This is as simple as some architects are talking about the end of the world and a group of architects has thought how to start the afternoon better. “This pavilion It is very radical because it is extremely simple. ”Tatiana Bilbao describes his intervention: architecture as collective care and responsibility. As art capable of facing contemporary social and ecological challenges, it coincides, in ambition, with the Laudato yesthe encyclical of Pope Francis who speaks, like San Francisco de Asís, to “treat the house as a sister”; That is, the responsibility of sharing a common house. The Holy See Pavilion at the Venice Architecture Biennial, which has obtained a special mention among the winners in this 19th edition, is on everyone’s lips. It is different.
“Venice has a very difficult relationship with the Architecture Biennial. On the one hand, it supports it because it needs the income it produces. On the other, the architectural debate passes from tiptoe through the city. It leaves no mark.” Anna Puigjener, by Maio Architects, is the other designer behind the new Holy See in Venice. It is, in reality, a rescue intervention – more than restoration – that denounces the irrelevance of many architectural interventions during the architecture biennial. The rescued can be a lot. Here only walls, fresh and physical architecture are not repaired, the meaning of architecture, the Venetian cultural fabric, the neighbors communities of the Santa Maria Ausiliatrice church itself, turned into the social center in the neighborhood of Castello, very close to the gardens that the national pavilions show. The intervention is thus pure Christianity. Rescues, in reality, the poverty of spirit in which the most naked Catholicism finds true wealth.
Only three editions ago that the Vatican Dicastery of Culture decided that, reconnecting with its centuries of artistic patronage, would order a pavilion for the Venice Architecture Biennial. It happened in a big way, several of the most recognized architects in the world – from Souto de Moura to Norman Foster – signed seven chapels in the monastery gardens of the island of San Giorgio Maggiore. Those pavilions were so sensed, they related to the low vegetation that grows in Venice in such a natural way, that they became a permanent footprint.
However, that success, for the Pope and the curia, could only be architectural. They wanted more. “His new cardinal in command of the Dicastery of Culture indicated that art in the 21st century should put man – to humanity – in the center,” explains Tatiana Bilbao. So, for the next edition, Álvaro Siza’s intervention in the monastery garden consisted of caring for crops, opening an inner garden to neighbors and visitors and sharing seeds and flowers to make infusions.
Along the same lines, in the last art biennial, the intervention of Maurizio Cattelan With my eyes Forced visitors to cross the process that involves accessing a women’s prison: check, naked … once inside you knew some of the jailed women who had worked with the artists for a year.

That is the spirit with which three architects thought the new Pavilion of the Holy See. Open work It combines the opening of the work in the church of Santa Maria Ausiliatrice to the inhabitants of the Castello neighborhood with their rescue – they do not speak of restoration – and its conversion – at least temporary – in the Restoration School and Social Center. Let’s see how it works.

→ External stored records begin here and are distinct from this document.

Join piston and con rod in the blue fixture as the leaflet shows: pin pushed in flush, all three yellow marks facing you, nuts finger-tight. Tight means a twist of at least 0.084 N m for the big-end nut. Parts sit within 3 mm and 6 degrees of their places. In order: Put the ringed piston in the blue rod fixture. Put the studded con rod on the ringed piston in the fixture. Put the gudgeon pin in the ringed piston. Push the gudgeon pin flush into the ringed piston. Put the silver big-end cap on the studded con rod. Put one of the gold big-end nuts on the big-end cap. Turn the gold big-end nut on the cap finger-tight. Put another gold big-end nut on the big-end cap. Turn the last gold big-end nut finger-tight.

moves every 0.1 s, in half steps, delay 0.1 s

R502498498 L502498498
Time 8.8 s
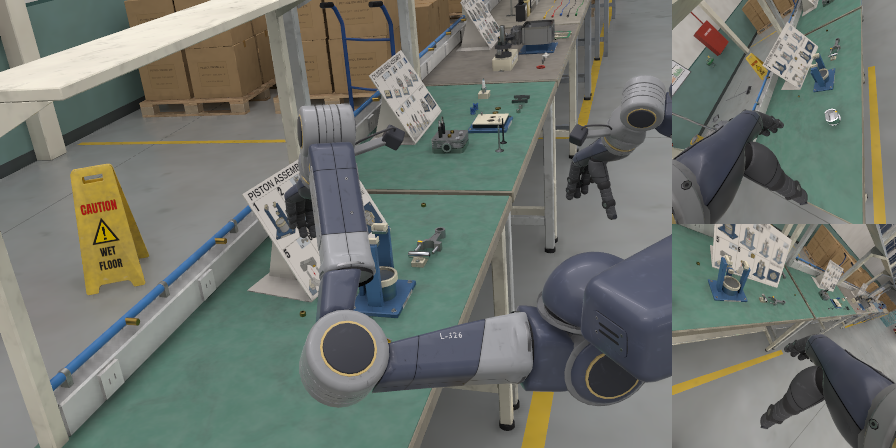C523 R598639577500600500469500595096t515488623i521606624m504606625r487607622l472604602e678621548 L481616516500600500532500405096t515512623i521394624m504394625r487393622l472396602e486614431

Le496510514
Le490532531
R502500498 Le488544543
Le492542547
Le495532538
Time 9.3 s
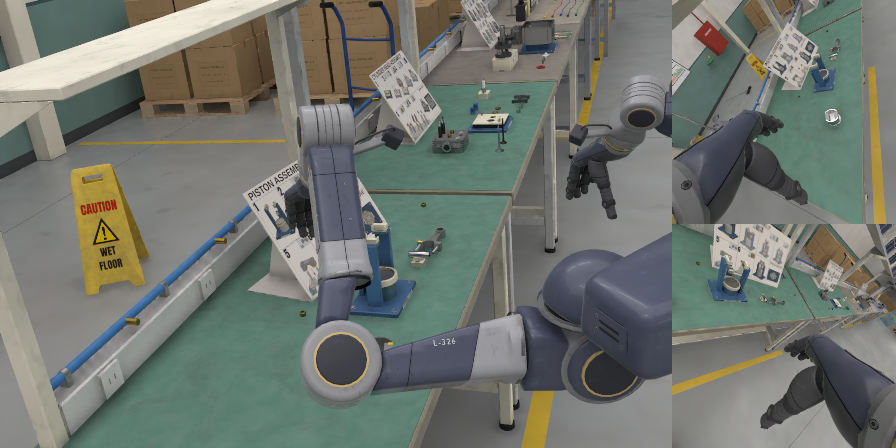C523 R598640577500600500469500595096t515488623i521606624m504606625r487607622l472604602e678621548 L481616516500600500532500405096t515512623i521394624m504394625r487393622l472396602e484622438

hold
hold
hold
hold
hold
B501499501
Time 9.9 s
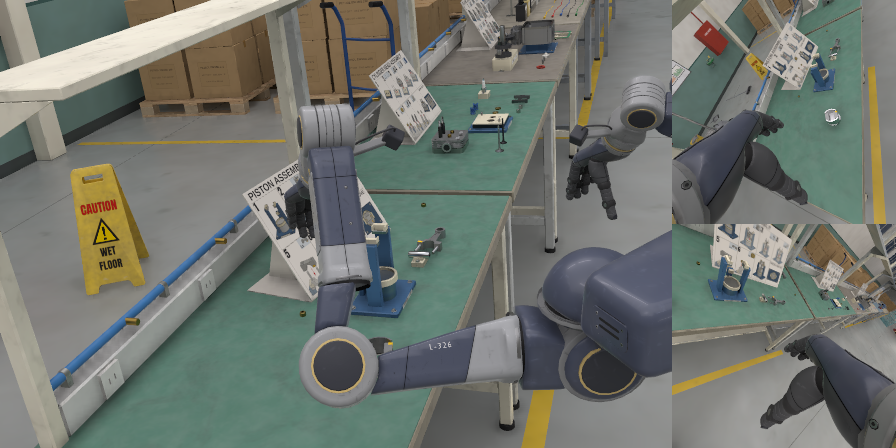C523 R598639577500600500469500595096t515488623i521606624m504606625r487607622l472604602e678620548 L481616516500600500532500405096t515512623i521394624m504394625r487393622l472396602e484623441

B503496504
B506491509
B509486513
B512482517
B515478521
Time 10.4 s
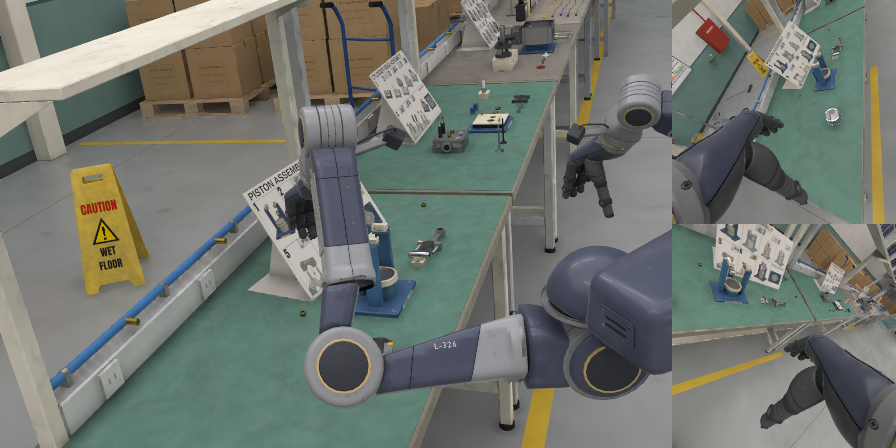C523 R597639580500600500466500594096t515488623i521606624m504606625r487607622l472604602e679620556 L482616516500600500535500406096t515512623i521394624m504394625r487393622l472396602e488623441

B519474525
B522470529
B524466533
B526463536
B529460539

From the hand of the young Portuguese cardinal José Tolentino de Mendoça, this time the selected architect was Tatiana Bilbao. The Mexican chose to work as it does when she lifts social homes or public spaces: sharing the project. Thus, he called Anna Puigjener (Maio Architects) and Marina Otero Verzier, with experience in police stations at the Venice Biennale. Together they began to add ideas: to dedicate money to restoration to convert that restoration into trades classes to learn to work with plants, ceramists, painters or restaurateurs. The architects added the project to the Venetian Giovanna Zabotti, artistic director of Fondaco Italia. And this began to build bridges with neighborhood associations. The social uses came then: beyond the workshops, the reception. From the Conservatory, for example, they asked for space for musicians with the larger instruments – pianists, percussionists – could rehearse there. The workshops and neighborhood meetings would have a musical background.
Thus, with an architecture that consists in avoiding damaging more the ruins of the Church and avoiding harming with protection fabrics, some scaffolding and yellow emergency lights, Tatiana Bilbao study and Maio Architects solved their intervention. The rest will work by Otero Verzier and Zabotti with visitors, artisans and neighbors.

Raised in the twelfth century as a hospice for pilgrims, the property where this pavilion is celebrated was the first hospital in Venice. In the XVIII it became parvulnio. And in 2001 the Venetian City Council decided to allocate it to cultural use. Since then I expected restoration. During the next four years the Vatican will be responsible for managing it from the guidelines established by the curators.
Last Friday, when the intervention was inaugurated, a neighboring old woman looked out a window to the patio. It wasn’t the old woman from the creep. “This morning has come down to sweep the cloister,” Bilbao told me. He contemplated the miracle of seeing how the ruin he saw from his window charged new life.